Flg22 is a 22-amino acid peptide that shares characteristics of flagellins from pathogen-associated molecular patterns (PAMs), and activates unique innate immune responses in N. benthamiana.
During plant development and defense, diverse signaling peptides enter cells through receptor-mediated entry, which may contribute to transport of these peptides to neighboring cells or distal tissues, as in the case of flg22. In the present study, we showed that flg22 is transported to vascular tissue via endocytosis and FLS2-mediated entry, and that this movement is specific.
FLS2-mediated entry into a plant cell was required for long-distance transport of flg22 to vascular tissue in Col plants. Adding inhibitors of FLS2 internalization, such as MG132 and 2,3-butanedione monoxime (BDM), simultaneously with TAMRA-flg22 prevented initial peptide binding/uptake in Col leaves, but did not affect flg22 accumulation.
In addition, flg22 did not accumulate in Col vacuoles after co-expression of fls2 and bak1 with TAMRA-flg22 (Fig. 6A, B).
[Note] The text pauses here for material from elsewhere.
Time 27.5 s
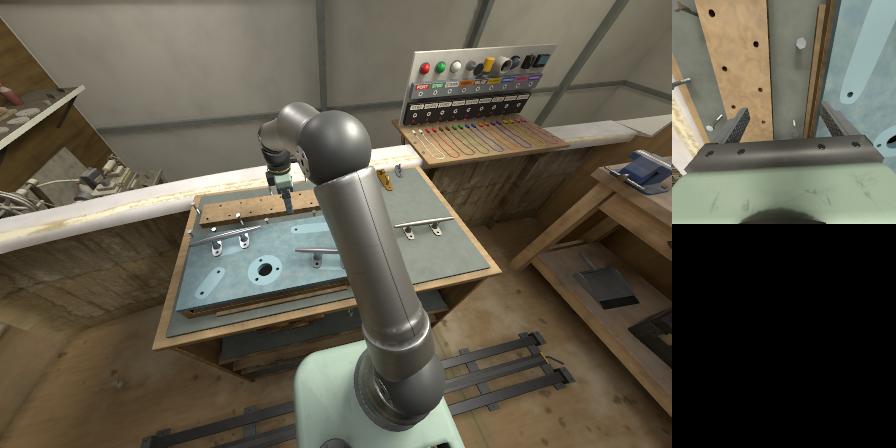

Similarly, FLS2-mediated internalization of flg22 was not inhibited in Col leaves treated with MG132 and BDM or fls2 and bak1 without the inhibitors (Fig. 6C, D).
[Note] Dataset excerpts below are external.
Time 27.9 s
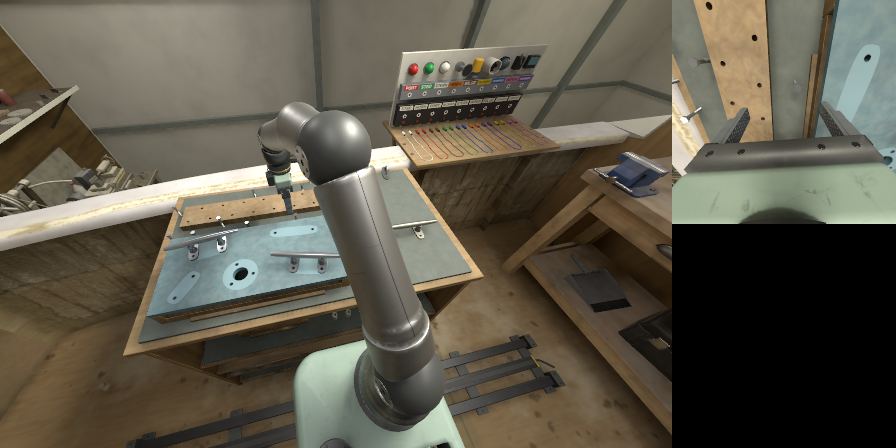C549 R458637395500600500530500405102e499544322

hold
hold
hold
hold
To assess whether flg22 could enter vascular tissue via endocytosis, we infiltrated a leaf disc from Col with fluorescently labeled flg22 and a dye, prior to floating it on a fluorophore-labeled flg22/dye solution for a period of time. After infiltration, confocal microscopy images with differential interference contrast (DIC) and red and green fluorescence were obtained.
FAM-flg22, a fluorescence-sensitive molecule that is detectable in plasma membrane/endosome vesicles, was colocalized with FM4-64 in vascular vesicles of infiltrated Col leaf after 1 h of incubation (Fig. 5A). Two hours after infiltration, FAM-flg22 was detectable in vascular cells of the infiltrated area, but was rarely detected outside.